A quando risale questa parola di fede
dei Rabbini nella felice età serbata ad Israele, a tutto Israele? Pare che essa
fosse la conclusione di una lunga disputa che ebbe luogo in seno alle classi e
alle scuole della società ebraica all’alba del cristianesimo. «Molti
credevano che dovessero esser pochi coloro che avrebbero meritato di partecipare
alla vita immortale. I circoli giudeo-cristiani ritenevano che la grande
maggioranza dell’Umanità fosse condannata alla perdizione, se il sangue
del redentore non fosse venuto a salvarla». (Dr. J. H. HERTZ, Sayings of the Fathers,
pag. 4). In Matteo, (VII, 14) è infatti scritto: «La porta stretta e la via
angusta menano alla vita e pochi son coloro che la trovano», oppurre (XXII, 14): «Molti sono i chiamati, ma pochi gli
eletti». A questa idea i Rabbini opponevano la loro dottrina morale, secondo la
quale la felicità e il bene non dipendono da un fatto esteriore o da un
principio di fede, ma dalla virtù degli uomini e quindi tutti sono
capaci di ottenerli. Tutti, ebrei e pagani. «Aprite le porte ed entri la gente
onesta che osserva la lealtà» (Isaia, XXVI, 2). Il Profeta non dice: «Ed
entrino i sacerdoti, i leviti, gli israeliti, ma dice: entri la gente onesta».

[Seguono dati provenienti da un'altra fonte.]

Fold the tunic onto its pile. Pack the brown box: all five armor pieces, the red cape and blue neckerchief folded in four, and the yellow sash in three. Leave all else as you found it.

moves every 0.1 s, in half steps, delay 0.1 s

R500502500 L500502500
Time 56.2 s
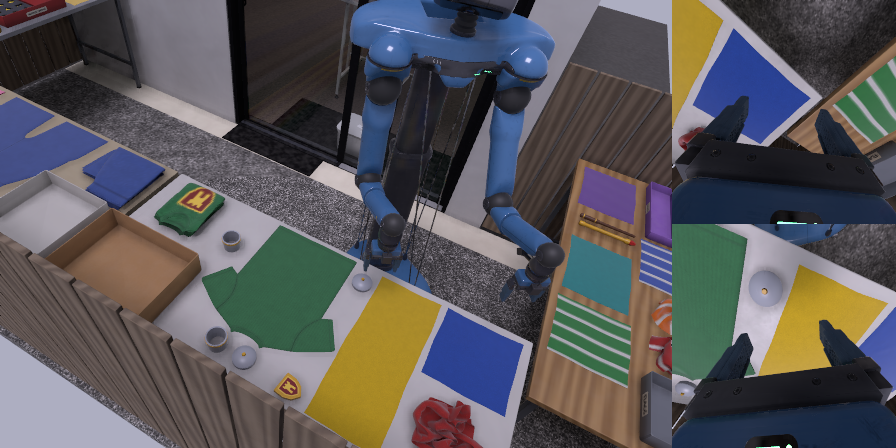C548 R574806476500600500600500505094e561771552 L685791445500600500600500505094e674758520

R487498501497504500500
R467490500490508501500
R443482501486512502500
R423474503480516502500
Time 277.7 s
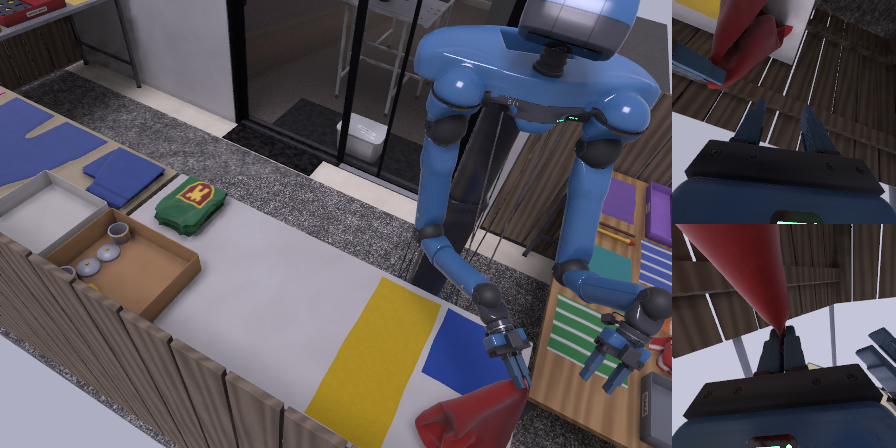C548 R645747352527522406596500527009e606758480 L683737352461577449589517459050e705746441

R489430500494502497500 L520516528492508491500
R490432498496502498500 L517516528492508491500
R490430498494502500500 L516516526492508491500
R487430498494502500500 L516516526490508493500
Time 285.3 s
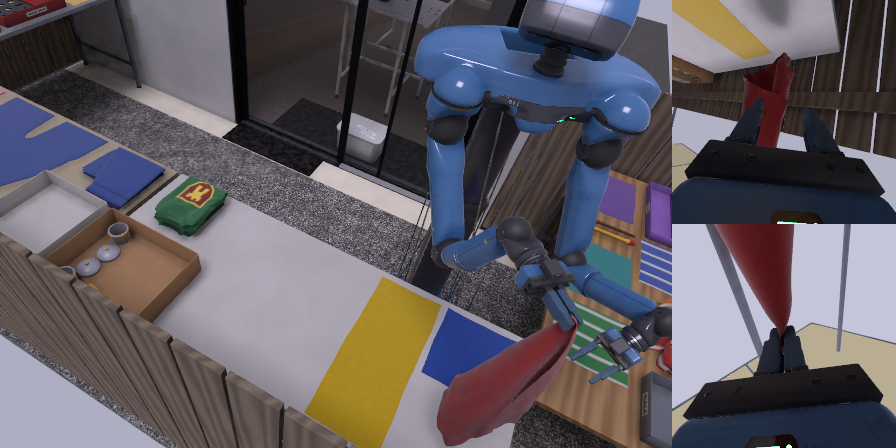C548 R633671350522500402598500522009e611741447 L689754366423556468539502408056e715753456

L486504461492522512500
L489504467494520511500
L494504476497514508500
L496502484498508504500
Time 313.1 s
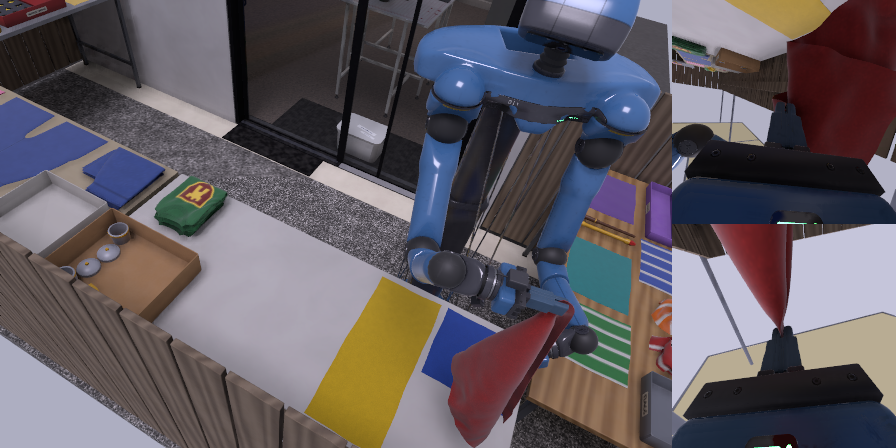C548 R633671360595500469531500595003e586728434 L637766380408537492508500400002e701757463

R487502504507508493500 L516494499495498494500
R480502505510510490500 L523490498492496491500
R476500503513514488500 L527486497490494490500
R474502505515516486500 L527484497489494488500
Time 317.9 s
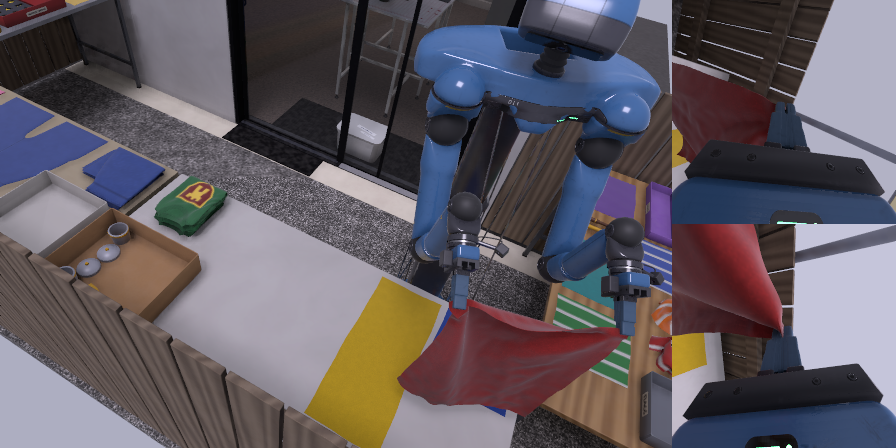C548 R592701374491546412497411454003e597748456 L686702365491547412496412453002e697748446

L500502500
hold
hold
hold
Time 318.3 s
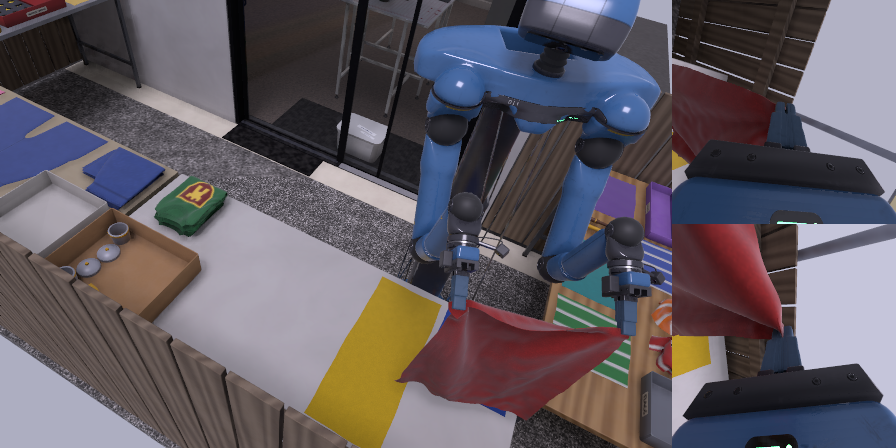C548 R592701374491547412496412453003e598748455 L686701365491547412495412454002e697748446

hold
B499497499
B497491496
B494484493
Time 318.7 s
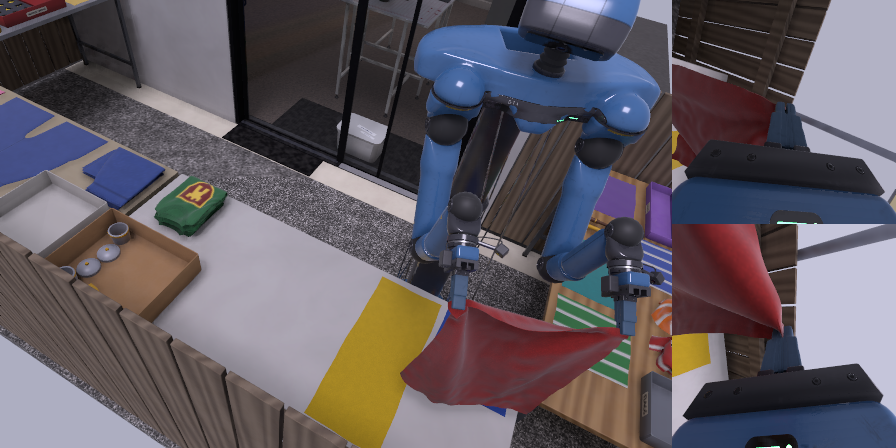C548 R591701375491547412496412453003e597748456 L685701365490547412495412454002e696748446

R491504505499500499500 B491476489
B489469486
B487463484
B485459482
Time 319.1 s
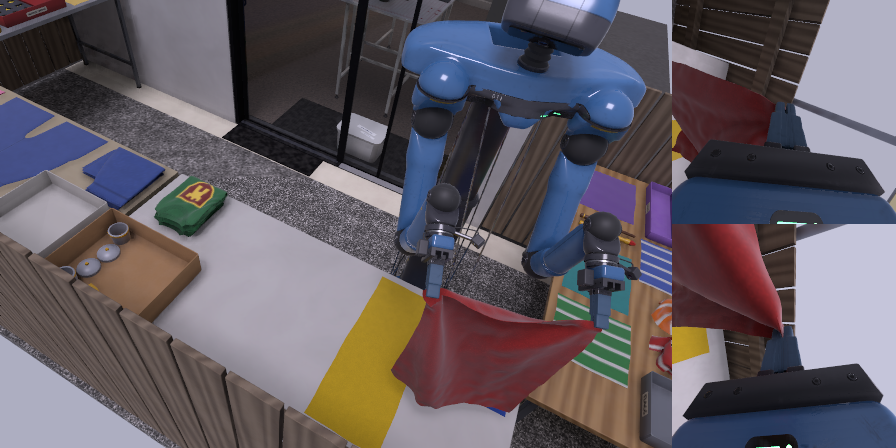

Ancora: «Io chiamo a testimoni il cielo e la terra che pagàno o ebreo, uomo o
donna, schiavo o schiava, su tutti poserà lo Spirito Santo, secondo le opere
che compieranno».
Guida a queste buone opere potevano essere le massime dei
Sapienti, dei padri morali cioè dei maestri del popolo, che erano
state raccolte e tramandate nei cinque capitoli di Avòth.